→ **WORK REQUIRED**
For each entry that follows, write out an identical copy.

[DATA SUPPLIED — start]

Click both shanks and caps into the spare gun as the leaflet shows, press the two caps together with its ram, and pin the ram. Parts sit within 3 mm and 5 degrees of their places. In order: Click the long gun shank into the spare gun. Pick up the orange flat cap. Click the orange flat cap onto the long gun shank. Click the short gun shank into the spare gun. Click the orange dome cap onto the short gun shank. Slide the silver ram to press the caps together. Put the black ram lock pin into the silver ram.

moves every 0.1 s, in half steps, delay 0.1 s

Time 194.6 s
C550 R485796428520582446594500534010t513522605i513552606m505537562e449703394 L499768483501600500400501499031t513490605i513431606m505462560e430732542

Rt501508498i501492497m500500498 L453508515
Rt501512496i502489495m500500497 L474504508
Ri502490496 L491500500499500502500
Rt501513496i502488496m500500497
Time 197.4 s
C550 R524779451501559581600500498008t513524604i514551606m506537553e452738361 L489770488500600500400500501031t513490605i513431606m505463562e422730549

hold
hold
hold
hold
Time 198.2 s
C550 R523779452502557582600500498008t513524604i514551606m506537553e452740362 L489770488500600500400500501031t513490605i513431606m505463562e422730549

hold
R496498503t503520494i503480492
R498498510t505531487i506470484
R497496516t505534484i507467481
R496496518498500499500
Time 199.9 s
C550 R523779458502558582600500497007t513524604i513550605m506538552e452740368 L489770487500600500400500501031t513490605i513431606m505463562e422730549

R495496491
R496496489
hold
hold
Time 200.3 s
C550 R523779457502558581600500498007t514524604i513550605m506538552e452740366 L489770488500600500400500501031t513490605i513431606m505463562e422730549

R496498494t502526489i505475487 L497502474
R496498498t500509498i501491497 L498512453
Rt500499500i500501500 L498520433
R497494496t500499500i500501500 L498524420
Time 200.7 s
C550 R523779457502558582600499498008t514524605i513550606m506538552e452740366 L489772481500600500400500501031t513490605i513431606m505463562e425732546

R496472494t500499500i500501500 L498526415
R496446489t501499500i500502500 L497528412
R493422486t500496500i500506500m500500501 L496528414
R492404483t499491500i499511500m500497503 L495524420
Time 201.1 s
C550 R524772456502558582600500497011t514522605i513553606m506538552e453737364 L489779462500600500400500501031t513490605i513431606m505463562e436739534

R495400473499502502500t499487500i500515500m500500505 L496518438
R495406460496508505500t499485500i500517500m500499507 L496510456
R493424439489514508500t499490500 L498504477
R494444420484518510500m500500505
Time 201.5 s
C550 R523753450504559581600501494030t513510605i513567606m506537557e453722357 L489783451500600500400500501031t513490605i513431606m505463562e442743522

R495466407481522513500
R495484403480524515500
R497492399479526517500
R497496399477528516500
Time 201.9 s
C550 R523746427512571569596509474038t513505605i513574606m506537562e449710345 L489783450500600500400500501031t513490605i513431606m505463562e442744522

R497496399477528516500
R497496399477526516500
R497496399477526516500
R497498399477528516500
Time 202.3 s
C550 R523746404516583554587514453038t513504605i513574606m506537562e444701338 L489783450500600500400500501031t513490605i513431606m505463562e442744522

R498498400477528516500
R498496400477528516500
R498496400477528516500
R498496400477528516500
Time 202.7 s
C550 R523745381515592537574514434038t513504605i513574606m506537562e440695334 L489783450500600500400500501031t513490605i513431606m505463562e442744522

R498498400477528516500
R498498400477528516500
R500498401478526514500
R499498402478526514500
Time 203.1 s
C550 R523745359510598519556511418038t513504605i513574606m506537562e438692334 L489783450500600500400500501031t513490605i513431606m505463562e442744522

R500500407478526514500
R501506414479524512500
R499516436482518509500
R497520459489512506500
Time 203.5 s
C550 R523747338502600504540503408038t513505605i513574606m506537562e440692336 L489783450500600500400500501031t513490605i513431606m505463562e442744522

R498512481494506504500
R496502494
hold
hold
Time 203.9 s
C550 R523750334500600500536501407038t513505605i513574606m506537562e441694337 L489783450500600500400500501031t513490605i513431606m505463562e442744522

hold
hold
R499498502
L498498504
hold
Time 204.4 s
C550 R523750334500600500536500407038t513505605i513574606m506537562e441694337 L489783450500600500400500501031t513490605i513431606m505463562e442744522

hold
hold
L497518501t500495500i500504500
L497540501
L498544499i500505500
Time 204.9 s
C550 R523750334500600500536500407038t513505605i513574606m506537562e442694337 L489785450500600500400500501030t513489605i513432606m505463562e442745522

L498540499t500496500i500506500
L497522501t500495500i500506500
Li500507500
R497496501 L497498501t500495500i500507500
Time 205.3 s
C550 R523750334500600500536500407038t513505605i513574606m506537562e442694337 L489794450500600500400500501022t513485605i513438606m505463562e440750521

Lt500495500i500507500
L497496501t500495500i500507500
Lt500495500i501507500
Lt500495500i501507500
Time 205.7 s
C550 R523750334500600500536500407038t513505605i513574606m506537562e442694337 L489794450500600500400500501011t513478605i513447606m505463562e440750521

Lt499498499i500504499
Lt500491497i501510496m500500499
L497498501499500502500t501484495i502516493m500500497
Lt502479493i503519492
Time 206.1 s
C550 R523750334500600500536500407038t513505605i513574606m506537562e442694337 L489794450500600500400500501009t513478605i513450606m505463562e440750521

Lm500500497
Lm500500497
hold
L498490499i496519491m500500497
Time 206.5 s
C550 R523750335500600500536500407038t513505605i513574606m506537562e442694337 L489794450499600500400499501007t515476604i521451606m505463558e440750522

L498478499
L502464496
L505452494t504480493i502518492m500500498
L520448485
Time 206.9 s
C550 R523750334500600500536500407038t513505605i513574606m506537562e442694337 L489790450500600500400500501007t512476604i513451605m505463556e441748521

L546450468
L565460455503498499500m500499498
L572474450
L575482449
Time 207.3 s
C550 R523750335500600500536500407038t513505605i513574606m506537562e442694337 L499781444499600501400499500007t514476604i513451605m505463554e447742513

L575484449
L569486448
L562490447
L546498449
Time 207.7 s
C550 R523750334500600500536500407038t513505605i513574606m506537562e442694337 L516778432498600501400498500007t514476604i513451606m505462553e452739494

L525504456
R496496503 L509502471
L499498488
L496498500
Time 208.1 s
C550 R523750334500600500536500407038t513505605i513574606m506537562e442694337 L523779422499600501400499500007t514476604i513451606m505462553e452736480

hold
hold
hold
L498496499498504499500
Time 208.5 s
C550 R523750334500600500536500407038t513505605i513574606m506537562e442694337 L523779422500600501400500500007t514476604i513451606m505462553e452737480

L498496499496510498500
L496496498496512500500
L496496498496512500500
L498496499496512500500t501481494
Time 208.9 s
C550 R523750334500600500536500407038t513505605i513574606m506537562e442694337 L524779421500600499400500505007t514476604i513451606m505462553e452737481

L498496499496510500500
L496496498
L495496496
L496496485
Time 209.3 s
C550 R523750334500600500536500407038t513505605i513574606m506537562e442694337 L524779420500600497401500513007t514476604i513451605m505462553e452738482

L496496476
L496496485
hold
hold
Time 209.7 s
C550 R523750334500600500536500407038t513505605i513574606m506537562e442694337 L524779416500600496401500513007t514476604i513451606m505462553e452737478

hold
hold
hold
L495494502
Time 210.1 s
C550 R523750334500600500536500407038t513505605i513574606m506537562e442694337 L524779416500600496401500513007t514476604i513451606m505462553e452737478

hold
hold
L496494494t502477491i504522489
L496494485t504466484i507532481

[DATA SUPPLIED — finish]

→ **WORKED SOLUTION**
Click both shanks and caps into the spare gun as the leaflet shows, press the two caps together with its ram, and pin the ram. Parts sit within 3 mm and 5 degrees of their places. In order: Click the long gun shank into the spare gun. Pick up the orange flat cap. Click the orange flat cap onto the long gun shank. Click the short gun shank into the spare gun. Click the orange dome cap onto the short gun shank. Slide the silver ram to press the caps together. Put the black ram lock pin into the silver ram.

moves every 0.1 s, in half steps, delay 0.1 s

Time 194.6 s
C550 R485796428520582446594500534010t513522605i513552606m505537562e449703394 L499768483501600500400501499031t513490605i513431606m505462560e430732542

Rt501508498i501492497m500500498 L453508515
Rt501512496i502489495m500500497 L474504508
Ri502490496 L491500500499500502500
Rt501513496i502488496m500500497
Time 197.4 s
C550 R524779451501559581600500498008t513524604i514551606m506537553e452738361 L489770488500600500400500501031t513490605i513431606m505463562e422730549

hold
hold
hold
hold
Time 198.2 s
C550 R523779452502557582600500498008t513524604i514551606m506537553e452740362 L489770488500600500400500501031t513490605i513431606m505463562e422730549

hold
R496498503t503520494i503480492
R498498510t505531487i506470484
R497496516t505534484i507467481
R496496518498500499500
Time 199.9 s
C550 R523779458502558582600500497007t513524604i513550605m506538552e452740368 L489770487500600500400500501031t513490605i513431606m505463562e422730549

R495496491
R496496489
hold
hold
Time 200.3 s
C550 R523779457502558581600500498007t514524604i513550605m506538552e452740366 L489770488500600500400500501031t513490605i513431606m505463562e422730549

R496498494t502526489i505475487 L497502474
R496498498t500509498i501491497 L498512453
Rt500499500i500501500 L498520433
R497494496t500499500i500501500 L498524420
Time 200.7 s
C550 R523779457502558582600499498008t514524605i513550606m506538552e452740366 L489772481500600500400500501031t513490605i513431606m505463562e425732546

R496472494t500499500i500501500 L498526415
R496446489t501499500i500502500 L497528412
R493422486t500496500i500506500m500500501 L496528414
R492404483t499491500i499511500m500497503 L495524420
Time 201.1 s
C550 R524772456502558582600500497011t514522605i513553606m506538552e453737364 L489779462500600500400500501031t513490605i513431606m505463562e436739534

R495400473499502502500t499487500i500515500m500500505 L496518438
R495406460496508505500t499485500i500517500m500499507 L496510456
R493424439489514508500t499490500 L498504477
R494444420484518510500m500500505
Time 201.5 s
C550 R523753450504559581600501494030t513510605i513567606m506537557e453722357 L489783451500600500400500501031t513490605i513431606m505463562e442743522

R495466407481522513500
R495484403480524515500
R497492399479526517500
R497496399477528516500
Time 201.9 s
C550 R523746427512571569596509474038t513505605i513574606m506537562e449710345 L489783450500600500400500501031t513490605i513431606m505463562e442744522

R497496399477528516500
R497496399477526516500
R497496399477526516500
R497498399477528516500
Time 202.3 s
C550 R523746404516583554587514453038t513504605i513574606m506537562e444701338 L489783450500600500400500501031t513490605i513431606m505463562e442744522

R498498400477528516500
R498496400477528516500
R498496400477528516500
R498496400477528516500
Time 202.7 s
C550 R523745381515592537574514434038t513504605i513574606m506537562e440695334 L489783450500600500400500501031t513490605i513431606m505463562e442744522

R498498400477528516500
R498498400477528516500
R500498401478526514500
R499498402478526514500
Time 203.1 s
C550 R523745359510598519556511418038t513504605i513574606m506537562e438692334 L489783450500600500400500501031t513490605i513431606m505463562e442744522

R500500407478526514500
R501506414479524512500
R499516436482518509500
R497520459489512506500
Time 203.5 s
C550 R523747338502600504540503408038t513505605i513574606m506537562e440692336 L489783450500600500400500501031t513490605i513431606m505463562e442744522

R498512481494506504500
R496502494
hold
hold
Time 203.9 s
C550 R523750334500600500536501407038t513505605i513574606m506537562e441694337 L489783450500600500400500501031t513490605i513431606m505463562e442744522

hold
hold
R499498502
L498498504
hold
Time 204.4 s
C550 R523750334500600500536500407038t513505605i513574606m506537562e441694337 L489783450500600500400500501031t513490605i513431606m505463562e442744522

hold
hold
L497518501t500495500i500504500
L497540501
L498544499i500505500
Time 204.9 s
C550 R523750334500600500536500407038t513505605i513574606m506537562e442694337 L489785450500600500400500501030t513489605i513432606m505463562e442745522

L498540499t500496500i500506500
L497522501t500495500i500506500
Li500507500
R497496501 L497498501t500495500i500507500
Time 205.3 s
C550 R523750334500600500536500407038t513505605i513574606m506537562e442694337 L489794450500600500400500501022t513485605i513438606m505463562e440750521

Lt500495500i500507500
L497496501t500495500i500507500
Lt500495500i501507500
Lt500495500i501507500
Time 205.7 s
C550 R523750334500600500536500407038t513505605i513574606m506537562e442694337 L489794450500600500400500501011t513478605i513447606m505463562e440750521

Lt499498499i500504499
Lt500491497i501510496m500500499
L497498501499500502500t501484495i502516493m500500497
Lt502479493i503519492
Time 206.1 s
C550 R523750334500600500536500407038t513505605i513574606m506537562e442694337 L489794450500600500400500501009t513478605i513450606m505463562e440750521

Lm500500497
Lm500500497
hold
L498490499i496519491m500500497
Time 206.5 s
C550 R523750335500600500536500407038t513505605i513574606m506537562e442694337 L489794450499600500400499501007t515476604i521451606m505463558e440750522

L498478499
L502464496
L505452494t504480493i502518492m500500498
L520448485
Time 206.9 s
C550 R523750334500600500536500407038t513505605i513574606m506537562e442694337 L489790450500600500400500501007t512476604i513451605m505463556e441748521

L546450468
L565460455503498499500m500499498
L572474450
L575482449
Time 207.3 s
C550 R523750335500600500536500407038t513505605i513574606m506537562e442694337 L499781444499600501400499500007t514476604i513451605m505463554e447742513

L575484449
L569486448
L562490447
L546498449
Time 207.7 s
C550 R523750334500600500536500407038t513505605i513574606m506537562e442694337 L516778432498600501400498500007t514476604i513451606m505462553e452739494

L525504456
R496496503 L509502471
L499498488
L496498500
Time 208.1 s
C550 R523750334500600500536500407038t513505605i513574606m506537562e442694337 L523779422499600501400499500007t514476604i513451606m505462553e452736480

hold
hold
hold
L498496499498504499500
Time 208.5 s
C550 R523750334500600500536500407038t513505605i513574606m506537562e442694337 L523779422500600501400500500007t514476604i513451606m505462553e452737480

L498496499496510498500
L496496498496512500500
L496496498496512500500
L498496499496512500500t501481494
Time 208.9 s
C550 R523750334500600500536500407038t513505605i513574606m506537562e442694337 L524779421500600499400500505007t514476604i513451606m505462553e452737481

L498496499496510500500
L496496498
L495496496
L496496485
Time 209.3 s
C550 R523750334500600500536500407038t513505605i513574606m506537562e442694337 L524779420500600497401500513007t514476604i513451605m505462553e452738482

L496496476
L496496485
hold
hold
Time 209.7 s
C550 R523750334500600500536500407038t513505605i513574606m506537562e442694337 L524779416500600496401500513007t514476604i513451606m505462553e452737478

hold
hold
hold
L495494502
Time 210.1 s
C550 R523750334500600500536500407038t513505605i513574606m506537562e442694337 L524779416500600496401500513007t514476604i513451606m505462553e452737478

hold
hold
L496494494t502477491i504522489
L496494485t504466484i507532481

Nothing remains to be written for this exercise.